1. Smart ingestion and retrieval of personal knowledge across applications

A truly advanced AI personal assistant should know and store securely all of your location history. History and transcriptions (if applicable) of phone calls and conference calls. All of your instant messages across SMS, WhatsApp, iMessage, Signal, IRC, etc. All your usernames and social graph on different platforms. Historical emails, list of contacts, calendar events. Old photos, both from your phone as well from other media, face recognition (if applicable) to understand whom was with you. What music were you listening to, both directly (like a Spotify) as well as indirectly (like an always-on shazam).

Challenges for personal AI

Google, Meta, and/or Apple probably already have this information, maybe on you device, maybe on their cloud. Try not to add companies to this list, but to reduce it.

2. Zero trust edge device network and compute security

On top of the currently existing firewall solutions, we need a network security solution that adds “weight” to expensive computation and networking. If your phone is sending gigabytes of information out, what created that outflow of information? Was it an app installed recently, or just access to wifi and high enough battery level that triggered a backup of a lot of photos you took while hiking through the day? If the CPU is hitting almost 100% usage, is it because of a 3D experience you launched, or because some rogue application is mining cryptocurrency on behalf of a foreign hacker?

3. Cross-platform user validation

A certain John messages you on Discord. You never talked before, but he claims to be John, a colleague of yours from a previous job. Is that true? Answering this question, from the side of the platforms, is an NxM problem: all platforms would need to integrate with all other platforms in order to really fix this issue. We need some sort of universal protocol to achieve it, like what Keybase used to do, but not corporate-owned. I’m excited to see if AT Protocol gets to achieve this (and more).

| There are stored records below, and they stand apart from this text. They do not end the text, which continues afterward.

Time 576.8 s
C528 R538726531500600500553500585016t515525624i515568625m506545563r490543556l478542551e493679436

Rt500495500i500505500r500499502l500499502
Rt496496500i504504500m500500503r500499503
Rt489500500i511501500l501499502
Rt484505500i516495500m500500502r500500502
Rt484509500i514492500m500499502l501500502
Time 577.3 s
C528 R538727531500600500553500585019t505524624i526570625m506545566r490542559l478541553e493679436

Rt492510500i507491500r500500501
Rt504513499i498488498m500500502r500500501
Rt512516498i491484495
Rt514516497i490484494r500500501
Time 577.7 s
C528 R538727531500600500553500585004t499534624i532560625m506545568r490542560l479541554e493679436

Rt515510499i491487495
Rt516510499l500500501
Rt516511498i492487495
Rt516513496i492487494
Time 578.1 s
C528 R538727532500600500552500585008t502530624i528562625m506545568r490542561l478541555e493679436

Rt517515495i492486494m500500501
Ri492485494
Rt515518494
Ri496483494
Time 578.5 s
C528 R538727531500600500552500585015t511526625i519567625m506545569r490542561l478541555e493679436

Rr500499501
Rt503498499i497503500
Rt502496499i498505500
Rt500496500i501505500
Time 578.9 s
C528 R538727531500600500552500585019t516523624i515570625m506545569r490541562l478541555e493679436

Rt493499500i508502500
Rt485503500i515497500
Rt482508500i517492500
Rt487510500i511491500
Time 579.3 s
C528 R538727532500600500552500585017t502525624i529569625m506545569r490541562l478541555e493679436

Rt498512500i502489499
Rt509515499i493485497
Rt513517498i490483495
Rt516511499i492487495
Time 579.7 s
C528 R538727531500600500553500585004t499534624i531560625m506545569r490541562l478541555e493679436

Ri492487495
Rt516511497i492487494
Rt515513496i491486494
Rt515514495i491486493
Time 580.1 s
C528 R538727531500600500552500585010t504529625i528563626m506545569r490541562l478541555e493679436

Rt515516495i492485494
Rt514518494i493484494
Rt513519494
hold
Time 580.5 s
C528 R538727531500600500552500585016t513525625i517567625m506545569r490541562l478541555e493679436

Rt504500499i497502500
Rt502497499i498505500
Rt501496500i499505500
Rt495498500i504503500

4. Tools for POSSE and universal aggregation

POSSE is an abbreviation for Publish (on your) Own Site, Syndicate Elsewhere. Universal aggregation, if truly well done, would mean that all the data on platforms that you visit gets first downloaded on a personal “data cargo port”, and displayed to you by your algorithm of choice, not someone else’s.

POSSE diagram

This practice, enabled by the upcoming onslaught of extreme personalization of the computing experience, will greatly reduce the weight and power of companies that need control over your experience in order to push ads in front of you (Google, Meta, X/Twitter). It’s going to be hard for them to prevent it: as soon as data leaves their servers, there is little recourse they have to control where does it end up.

Your algorithm could also take as input “gossip” communicated through a P2P network, filtered by some low-cost neural network of your interests, with information from your peers and what they have been up to (see also Subjective Multidimensional Opinions).

5. Basic cross-application essential LLM/AI/ML tooling

A very fast on-device LLM with great tool use and grammar skills, a very powerful thinking model, a standardized “anonymization” function by an LLM that smudges data in a reversible way, so data can be provided to external public LLMs and the results turned back to you (so one can ask some Gemini for example: “Please summarize this conversation with MariaSilvia”, replacing all PII with aliases that can be reverted). Audio tools, like live transcription, dictation, conversation turn detection, and diarization, and embedding models that run locally.

6. Cognitive graphs of thought

Richard Feynman got his Nobel prize for the invention of a new way of expressing interactions between particles. In our time, there are two things that escape easily understandable reproductions of complex systems: one is Game Theory, the other is Machine Interpretability. Anthropic’s Golden Gate paper is one of the best pieces of work on this subject, but we’re pretty early! And in game theory or systems thinking, there just isn’t much. Causal loop diagrams, or stock and flows are the closest thing, but they can only represent a limited set of interactions of complex systems. In game theory, the famous reward tables is the most advanced visualization of simple games we have.

With the advent of AI, maybe we can finally create some ontology expressed in OWL or a Scheme-like description that can be used to “speak the same language” and detect flaws in our reasoning. In this regard, OpenCog looks promising, but we still don’t have a way to visualize or create and query graphs of thoughts.

7. Reality oracles from the ground up

Local networks of sensors, antennas, redistribution of data, citizen journalism and tighter inter-personal bonds are necessary for a democratic society. Particularly, local populations have been dangerously weakened against their governments by modern business practices. Things like alpr.watch would improve the situation.

Afterword

Having outsourced all our compute to the cloud generated massive societal power for the owners of those datacenters, the new Feudal lords. The advent of generative software in the hands of everyone poses a unique opportunity for societies to reclaim their power. Stop using apps with algorithmic feeds. Start running your own servers!